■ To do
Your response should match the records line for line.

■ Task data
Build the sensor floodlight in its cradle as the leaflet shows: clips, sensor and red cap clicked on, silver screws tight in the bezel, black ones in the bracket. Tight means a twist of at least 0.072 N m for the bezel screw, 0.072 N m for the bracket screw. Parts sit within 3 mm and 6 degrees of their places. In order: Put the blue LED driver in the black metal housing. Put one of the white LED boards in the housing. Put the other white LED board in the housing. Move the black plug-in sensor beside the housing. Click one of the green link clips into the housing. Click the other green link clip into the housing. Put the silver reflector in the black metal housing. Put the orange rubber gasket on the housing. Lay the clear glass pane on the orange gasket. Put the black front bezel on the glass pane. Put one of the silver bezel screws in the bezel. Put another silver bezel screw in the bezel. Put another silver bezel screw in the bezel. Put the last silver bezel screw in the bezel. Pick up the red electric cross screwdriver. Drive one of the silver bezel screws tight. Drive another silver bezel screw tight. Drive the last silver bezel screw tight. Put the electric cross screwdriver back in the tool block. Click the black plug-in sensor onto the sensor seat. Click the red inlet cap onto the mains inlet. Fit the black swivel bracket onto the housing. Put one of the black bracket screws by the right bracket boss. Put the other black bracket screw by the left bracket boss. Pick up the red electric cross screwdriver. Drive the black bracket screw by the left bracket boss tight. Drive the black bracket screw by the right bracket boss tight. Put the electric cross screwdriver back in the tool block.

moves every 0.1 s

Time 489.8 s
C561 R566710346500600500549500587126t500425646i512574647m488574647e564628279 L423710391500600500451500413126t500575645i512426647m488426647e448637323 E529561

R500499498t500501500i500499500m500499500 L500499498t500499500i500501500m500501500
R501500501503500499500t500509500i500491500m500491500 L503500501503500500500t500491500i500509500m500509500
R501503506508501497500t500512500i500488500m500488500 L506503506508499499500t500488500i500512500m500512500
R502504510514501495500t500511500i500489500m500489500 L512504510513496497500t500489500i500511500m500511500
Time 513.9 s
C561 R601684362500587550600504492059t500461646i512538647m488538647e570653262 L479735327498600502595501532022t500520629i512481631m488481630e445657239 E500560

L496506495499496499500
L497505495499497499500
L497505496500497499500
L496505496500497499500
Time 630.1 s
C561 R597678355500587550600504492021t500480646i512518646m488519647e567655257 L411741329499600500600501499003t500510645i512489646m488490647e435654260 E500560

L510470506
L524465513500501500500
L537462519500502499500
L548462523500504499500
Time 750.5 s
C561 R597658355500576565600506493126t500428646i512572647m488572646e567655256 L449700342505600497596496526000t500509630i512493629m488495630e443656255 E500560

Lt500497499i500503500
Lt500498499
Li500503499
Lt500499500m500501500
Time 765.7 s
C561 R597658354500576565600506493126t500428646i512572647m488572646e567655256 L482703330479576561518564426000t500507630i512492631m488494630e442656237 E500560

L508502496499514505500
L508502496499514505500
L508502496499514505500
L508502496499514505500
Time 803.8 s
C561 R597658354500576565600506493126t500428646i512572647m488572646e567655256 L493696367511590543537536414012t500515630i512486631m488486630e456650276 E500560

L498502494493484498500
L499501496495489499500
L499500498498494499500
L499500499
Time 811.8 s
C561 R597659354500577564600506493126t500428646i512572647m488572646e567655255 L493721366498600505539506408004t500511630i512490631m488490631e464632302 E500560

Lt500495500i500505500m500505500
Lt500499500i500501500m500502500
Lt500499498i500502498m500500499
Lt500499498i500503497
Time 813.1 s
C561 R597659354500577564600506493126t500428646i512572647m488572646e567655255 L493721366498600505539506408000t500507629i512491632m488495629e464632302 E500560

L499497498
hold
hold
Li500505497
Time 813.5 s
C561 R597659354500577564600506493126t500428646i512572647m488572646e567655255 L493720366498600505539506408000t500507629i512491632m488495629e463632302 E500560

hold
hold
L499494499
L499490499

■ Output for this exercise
Build the sensor floodlight in its cradle as the leaflet shows: clips, sensor and red cap clicked on, silver screws tight in the bezel, black ones in the bracket. Tight means a twist of at least 0.072 N m for the bezel screw, 0.072 N m for the bracket screw. Parts sit within 3 mm and 6 degrees of their places. In order: Put the blue LED driver in the black metal housing. Put one of the white LED boards in the housing. Put the other white LED board in the housing. Move the black plug-in sensor beside the housing. Click one of the green link clips into the housing. Click the other green link clip into the housing. Put the silver reflector in the black metal housing. Put the orange rubber gasket on the housing. Lay the clear glass pane on the orange gasket. Put the black front bezel on the glass pane. Put one of the silver bezel screws in the bezel. Put another silver bezel screw in the bezel. Put another silver bezel screw in the bezel. Put the last silver bezel screw in the bezel. Pick up the red electric cross screwdriver. Drive one of the silver bezel screws tight. Drive another silver bezel screw tight. Drive the last silver bezel screw tight. Put the electric cross screwdriver back in the tool block. Click the black plug-in sensor onto the sensor seat. Click the red inlet cap onto the mains inlet. Fit the black swivel bracket onto the housing. Put one of the black bracket screws by the right bracket boss. Put the other black bracket screw by the left bracket boss. Pick up the red electric cross screwdriver. Drive the black bracket screw by the left bracket boss tight. Drive the black bracket screw by the right bracket boss tight. Put the electric cross screwdriver back in the tool block.

moves every 0.1 s

Time 489.8 s
C561 R566710346500600500549500587126t500425646i512574647m488574647e564628279 L423710391500600500451500413126t500575645i512426647m488426647e448637323 E529561

R500499498t500501500i500499500m500499500 L500499498t500499500i500501500m500501500
R501500501503500499500t500509500i500491500m500491500 L503500501503500500500t500491500i500509500m500509500
R501503506508501497500t500512500i500488500m500488500 L506503506508499499500t500488500i500512500m500512500
R502504510514501495500t500511500i500489500m500489500 L512504510513496497500t500489500i500511500m500511500
Time 513.9 s
C561 R601684362500587550600504492059t500461646i512538647m488538647e570653262 L479735327498600502595501532022t500520629i512481631m488481630e445657239 E500560

L496506495499496499500
L497505495499497499500
L497505496500497499500
L496505496500497499500
Time 630.1 s
C561 R597678355500587550600504492021t500480646i512518646m488519647e567655257 L411741329499600500600501499003t500510645i512489646m488490647e435654260 E500560

L510470506
L524465513500501500500
L537462519500502499500
L548462523500504499500
Time 750.5 s
C561 R597658355500576565600506493126t500428646i512572647m488572646e567655256 L449700342505600497596496526000t500509630i512493629m488495630e443656255 E500560

Lt500497499i500503500
Lt500498499
Li500503499
Lt500499500m500501500
Time 765.7 s
C561 R597658354500576565600506493126t500428646i512572647m488572646e567655256 L482703330479576561518564426000t500507630i512492631m488494630e442656237 E500560

L508502496499514505500
L508502496499514505500
L508502496499514505500
L508502496499514505500
Time 803.8 s
C561 R597658354500576565600506493126t500428646i512572647m488572646e567655256 L493696367511590543537536414012t500515630i512486631m488486630e456650276 E500560

L498502494493484498500
L499501496495489499500
L499500498498494499500
L499500499
Time 811.8 s
C561 R597659354500577564600506493126t500428646i512572647m488572646e567655255 L493721366498600505539506408004t500511630i512490631m488490631e464632302 E500560

Lt500495500i500505500m500505500
Lt500499500i500501500m500502500
Lt500499498i500502498m500500499
Lt500499498i500503497
Time 813.1 s
C561 R597659354500577564600506493126t500428646i512572647m488572646e567655255 L493721366498600505539506408000t500507629i512491632m488495629e464632302 E500560

L499497498
hold
hold
Li500505497
Time 813.5 s
C561 R597659354500577564600506493126t500428646i512572647m488572646e567655255 L493720366498600505539506408000t500507629i512491632m488495629e463632302 E500560

hold
hold
L499494499
L499490499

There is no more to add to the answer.